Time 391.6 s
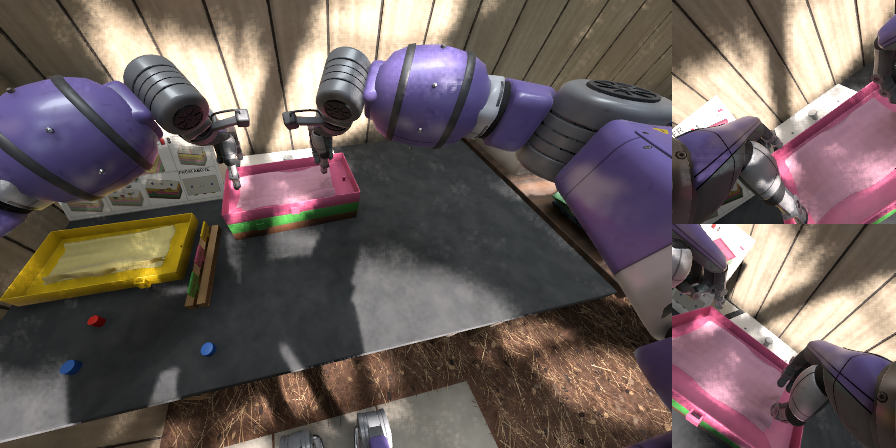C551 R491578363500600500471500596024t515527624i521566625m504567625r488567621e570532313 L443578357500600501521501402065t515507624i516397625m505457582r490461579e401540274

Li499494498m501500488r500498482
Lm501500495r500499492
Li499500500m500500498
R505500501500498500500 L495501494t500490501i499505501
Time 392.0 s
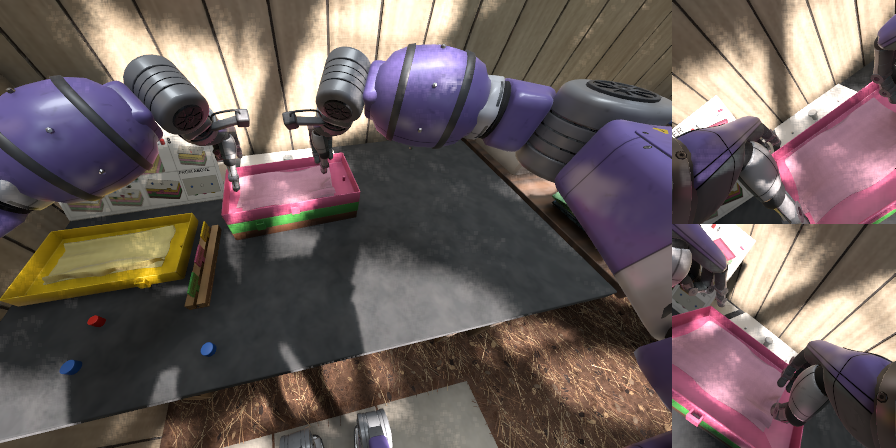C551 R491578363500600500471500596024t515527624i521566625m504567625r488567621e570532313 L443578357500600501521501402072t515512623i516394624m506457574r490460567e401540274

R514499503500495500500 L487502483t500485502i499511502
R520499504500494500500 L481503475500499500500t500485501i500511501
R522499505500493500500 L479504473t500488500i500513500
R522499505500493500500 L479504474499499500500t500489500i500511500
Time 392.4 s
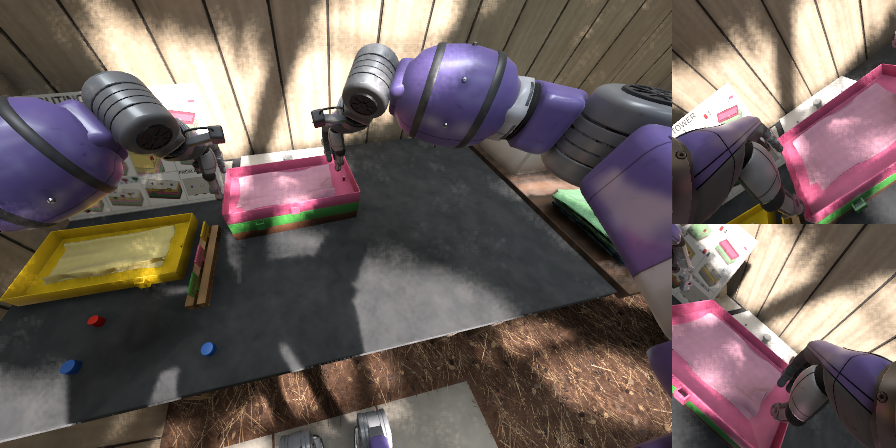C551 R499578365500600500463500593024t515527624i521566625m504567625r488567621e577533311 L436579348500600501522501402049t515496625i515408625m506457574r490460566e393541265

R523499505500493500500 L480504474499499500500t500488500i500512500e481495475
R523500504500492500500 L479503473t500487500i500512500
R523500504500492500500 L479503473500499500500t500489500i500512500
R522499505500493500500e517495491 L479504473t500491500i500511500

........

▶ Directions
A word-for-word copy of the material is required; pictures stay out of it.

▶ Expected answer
Time 391.6 s
C551 R491578363500600500471500596024t515527624i521566625m504567625r488567621e570532313 L443578357500600501521501402065t515507624i516397625m505457582r490461579e401540274

Li499494498m501500488r500498482
Lm501500495r500499492
Li499500500m500500498
R505500501500498500500 L495501494t500490501i499505501
Time 392.0 s
C551 R491578363500600500471500596024t515527624i521566625m504567625r488567621e570532313 L443578357500600501521501402072t515512623i516394624m506457574r490460567e401540274

R514499503500495500500 L487502483t500485502i499511502
R520499504500494500500 L481503475500499500500t500485501i500511501
R522499505500493500500 L479504473t500488500i500513500
R522499505500493500500 L479504474499499500500t500489500i500511500
Time 392.4 s
C551 R499578365500600500463500593024t515527624i521566625m504567625r488567621e577533311 L436579348500600501522501402049t515496625i515408625m506457574r490460566e393541265

R523499505500493500500 L480504474499499500500t500488500i500512500e481495475
R523500504500492500500 L479503473t500487500i500512500
R523500504500492500500 L479503473500499500500t500489500i500512500
R522499505500493500500e517495491 L479504473t500491500i500511500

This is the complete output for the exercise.